Nowadays, Internet and social media are flooded daily with disinformation, misinformation and fake news. Any user of a social network suffers from overstimulation, which is promoted by the excess of information and exploited to spread a false idea or fake news. This results in the creation of new truths and manipulation of populations around the world. In the end, disinformation and fake news are a form of propaganda that polarizes public opinion, promotes extremism and hate speech, and ultimately manipulates democracies. There are multiple examples in different fields where these techniques are applied, for example in politics with the Facebook-Cambridge Analytica data scandal or in the Brazilian and Brexit elections, in public health with the fake news related to COVID-19 or in the financial sector with cryptocurrencies and NFTs.

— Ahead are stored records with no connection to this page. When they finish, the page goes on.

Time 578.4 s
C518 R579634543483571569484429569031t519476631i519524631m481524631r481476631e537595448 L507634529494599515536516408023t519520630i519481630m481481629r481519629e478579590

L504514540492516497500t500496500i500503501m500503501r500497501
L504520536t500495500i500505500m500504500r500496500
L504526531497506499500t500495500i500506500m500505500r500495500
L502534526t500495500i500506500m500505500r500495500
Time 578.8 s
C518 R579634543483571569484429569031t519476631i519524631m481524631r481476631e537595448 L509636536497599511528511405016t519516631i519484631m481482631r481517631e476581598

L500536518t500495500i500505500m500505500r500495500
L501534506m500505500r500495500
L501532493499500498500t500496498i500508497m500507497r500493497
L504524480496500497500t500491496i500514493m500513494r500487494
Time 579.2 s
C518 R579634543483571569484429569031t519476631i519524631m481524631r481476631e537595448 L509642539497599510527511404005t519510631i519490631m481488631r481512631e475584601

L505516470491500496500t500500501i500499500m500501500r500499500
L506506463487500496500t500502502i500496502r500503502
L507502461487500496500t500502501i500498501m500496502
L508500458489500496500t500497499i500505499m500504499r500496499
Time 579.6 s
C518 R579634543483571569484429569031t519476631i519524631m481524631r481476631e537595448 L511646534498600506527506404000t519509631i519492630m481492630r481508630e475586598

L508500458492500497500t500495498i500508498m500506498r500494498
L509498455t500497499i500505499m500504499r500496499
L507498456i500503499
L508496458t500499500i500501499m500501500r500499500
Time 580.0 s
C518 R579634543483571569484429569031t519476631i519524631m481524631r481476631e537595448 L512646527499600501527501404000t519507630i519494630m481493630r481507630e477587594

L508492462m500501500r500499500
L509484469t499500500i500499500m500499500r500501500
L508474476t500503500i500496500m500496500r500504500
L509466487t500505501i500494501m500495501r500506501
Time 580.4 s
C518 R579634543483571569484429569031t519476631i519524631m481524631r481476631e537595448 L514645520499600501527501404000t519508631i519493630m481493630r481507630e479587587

For these reasons, in the LieSense project we have designed a platform to capture, contrast and visualize the online dissemination of fake news and disinformation among different communities. All this is achieved through the use of tracking tools, NLP and SNA analysis, visualization and the user interface will be through a chatbot. These tools will integrate data from different media and social media sources, as well as objective information on fact-checking efforts. In the next section, the initial architecture designed for LieSense will be explained.
Microservice architectures are very versatile, and allow for very loose coupling of functionality between elements in the platform. Likewise, each microservice in LieSense will be grouped into a specific set of services, based on their purpose: Data Collection, Natural Language Processing, Social Network Analysis, Storage, Data Visualization and Virtual Assistant (chatbot).
Moreover, in order to provide some common features, tie all the other services together and to provide data processing logic, an additional component labeled LieSense Middleware will be introduced. LieSense Middleware is a software layer that connects different components. It serves two main purposes. On the one hand, it provides interoperability with other services, like the distribution of functionality, scalability, load balancing and fault tolerance. The functionalities fall within several categories which are application-specific routing, information-exchange, management and support. The application-specific features deliver services for different parts of the applications, while the information-exchange features deal mainly with information management. On the other hand, this middleware also enables the orchestration of several operations within the platform via orchestrated tasks (i.e., pipelines).
First of all, the data collection microservice use scraping techniques and APIs to obtain data from structured and non-structured data sources and convert these data into linked data formats. The use of linked data enables both the reuse of ingestion modules and interoperability and models the data in a uniform schema for processing data.
Secondly, NLP microservices gather various analysis tasks that enrich the input data with sentiment and psychological analysis or moral value estimation.. Furthermore, in order to assist in the fact-checking process it performs entity recognition, stylometry and automatic summarization.
Furthermore, the network analysis microservices covers the fields of Social Network Analysis (SNA) and Agent-Based Social Simulation. It is responsible for the analysis, modeling and simulation of the dissemination of disinformation campaigns in Social Media.
The data analysis microservices enable building aggregated and presented through easy-to-use visualization dashboards for users and fact-checking professionals. In addition, the storage microservices are used to save the data in NoSQL and RDF databases.
Finally, virtual assistant microservice involves interacting with the chatbot through the messaging channel to obtain more information about dubious information, report a case of disinformation, and provide feedback to the system.